With nearly half its population not connected to the grid, Kenya is experimenting with a local and sustainable approach to powering schools with the sun.
Gaitheri Secondary School in central Kenya’s Murang’a County has had one of its iron-sheet roofs covered in solar generating tiles known as building-integrated photovoltaics (BIPV).
Designed to be laid on roofs during construction, the tiles offer an alternative to adding solar panels on top to produce power.
They were made by Kenyan firm Strauss Energy and paid for with a grant from the United States African Development Foundation.
"They wanted an institution that is away from urban centres and where grid power connectivity is poor," Jackson Kamau Kiragu, a teacher at the 275-pupil school, told Thomson Reuters Foundation.
The project started in 2016, and has enabled students to improve their performance thanks to more reliable power, which means they can study even after dark.
The solar power is stored in batteries, ensuring a continuous supply at night and on cloudy days.
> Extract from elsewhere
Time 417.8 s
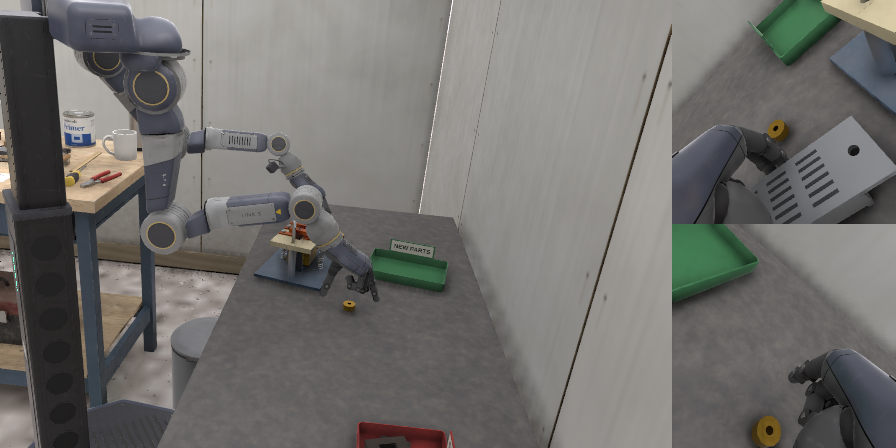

Kiragu said the BIPV technology has also allowed the school to offer computer lessons. "We’ve got 18 computers, but power was a challenge before Strauss Energy came on board," he told Reuters.
The school is connected to the national grid but the power is costly and unreliable.
Reuters said the BIPV tiles have reduced the school’s spending on electricity to about $14.50 a month.
"Irrespective of the weather, we rely on solar power," said Kiragu.
Reuters reports that a survey commissioned by Christian Aid and the Pan-African Climate Justice Alliance early this year showed that only about 57% of Kenyans are connected to the grid.
Strauss Energy believes it can meet the need for electricity, and plans to build a plant to make 10,000 units daily.
But its chief operations officer, Charity Wanjiku, told Reuters that the Kenyan construction industry is reluctant to incorporate new technologies. Market penetration is slow and the technology will require time to be accepted.
Authorities are pushing solar, however. In April, Kenya’s Energy Regulatory Commission directed property owners whose buildings use more than 100 litres of hot water a day to install solar water-heating systems, according to Reuters.
The tiles cost between $20 and $250 each, depending on their size.
Research and development is underway to improve the product and bring down costs while enhancing efficiency, Wanjiku said.